そして今回も「マックイーンの三連覇を邪魔しないで欲しい」という心ない声を聞いたライスシャワーは、出走を拒否してしまいます。

結婚式のライスシャワーのように、触れる人全てに幸福が訪れるようにとその名を付けられた彼女ですが、現実では完全ヒール状態
一生懸命頑張って、1着という最高の結果を残しても、邪魔者と罵られてしまう彼女の心は、可哀想なくらいボロボロでした。

しかし誰もが彼女をヒール扱いしていた訳ではありません。
同じトレセン学園の生徒達は彼女の強さを認め、レースを楽しみにしていました。

そして誰よりライスシャワーを認めていたのは、彼女に敗れ三冠を阻止されたブルボン
その後負傷し、一時は引退をも考えていたブルボンですが、ライスシャワーへのリベンジを果たしたい一心で復帰を目指します。
ブルボンにとってライスシャワーはヒールではなく、自分を引退から救ってくれたヒーローだったのです。

そんな彼女の実直な述懐によって、ライスシャワーもまた勇気をもらい、再び前を向いて走ると決めました。

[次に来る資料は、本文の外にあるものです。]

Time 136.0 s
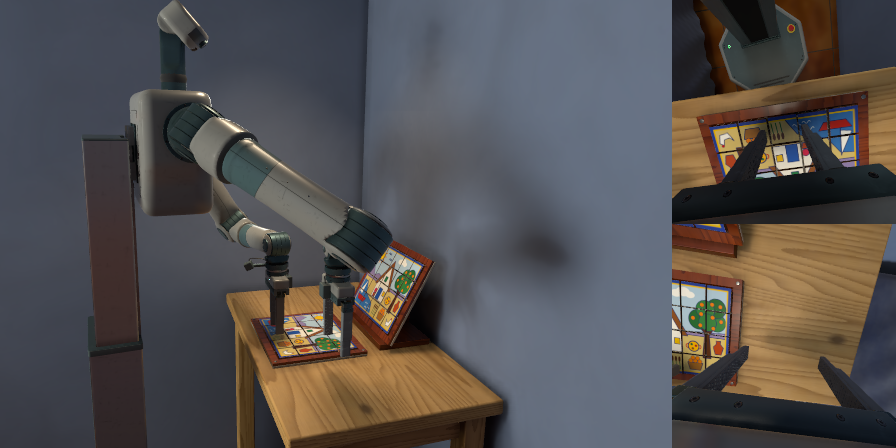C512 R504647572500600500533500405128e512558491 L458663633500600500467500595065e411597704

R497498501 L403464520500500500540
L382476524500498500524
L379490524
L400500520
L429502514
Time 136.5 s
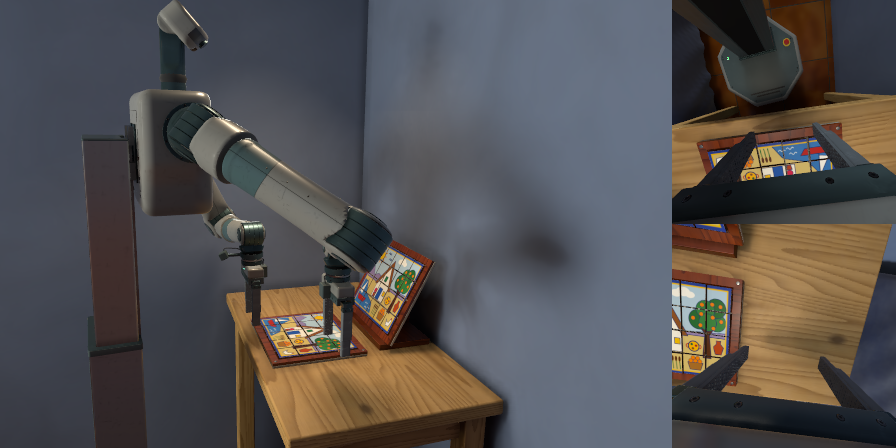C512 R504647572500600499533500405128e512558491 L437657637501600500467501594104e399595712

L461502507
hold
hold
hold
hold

このエピソードが神回と言われているのは、単に良い話だからではありません。
元ネタの方のライスシャワーがヒール扱いされたのは紛れもない事実で、この回はその史実に対する救いであり、ブルボンの激励は競馬ファンにとってのだからです。
単に競走馬を擬人化しただけでなく、キャラクターを通して過去を顧み、そして「こうであって欲しい」という競馬ファンの願いを物語にしたことで、完全な創作物で得られる感動とは一味違うロマンが体感できるのです。

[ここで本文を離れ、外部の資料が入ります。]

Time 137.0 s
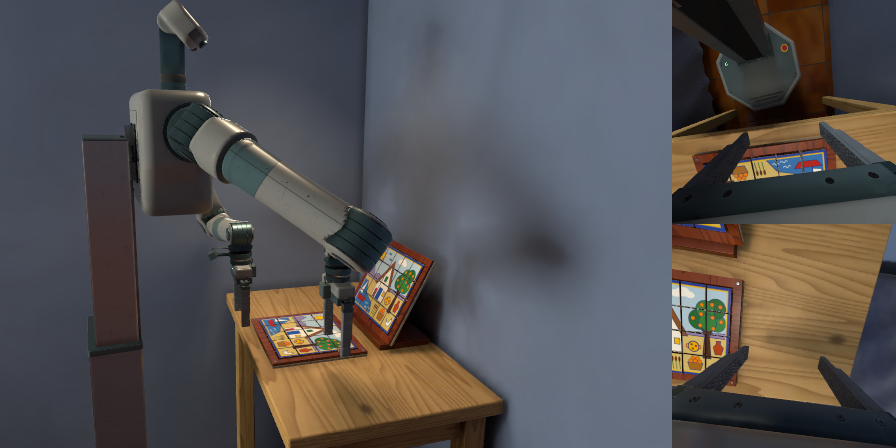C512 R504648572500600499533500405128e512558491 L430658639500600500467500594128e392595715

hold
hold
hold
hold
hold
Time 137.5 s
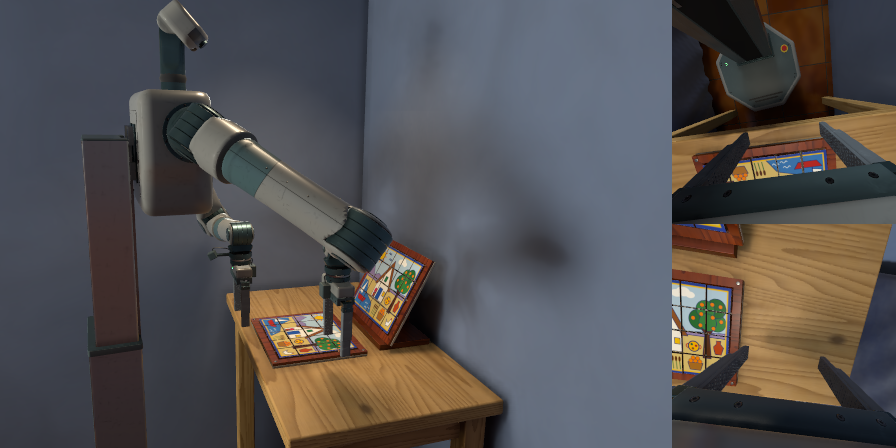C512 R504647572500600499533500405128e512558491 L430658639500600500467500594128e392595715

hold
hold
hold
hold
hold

更に、この7話に続く8話「ささやかな祈り」でも、ライスシャワーの悲しい勝利を史実通り、しかし史実にはない救済と夢をもって描いたことで多くの視聴者を虜にしたウマ娘は、名実共に2021冬の覇権アニメとなりました。
そしてこの8話の放送直後、ついにゲーム版が配信を開始
これ以上ない最高のタイミングだったこともあり、爆発的なスタートダッシュを見せたのです。

しかも、快進撃はまだ終わりません。
トウカイテイオーの苦悩と挫折、そして奇跡の復活劇を描いた終盤はトドメとばかりにファンの頬を涙でグシャグシャにし、競馬に興味のないアニメファンも大勢巻き込んだ結果、ウマ娘は巨大コンテンツへと発展を遂げました。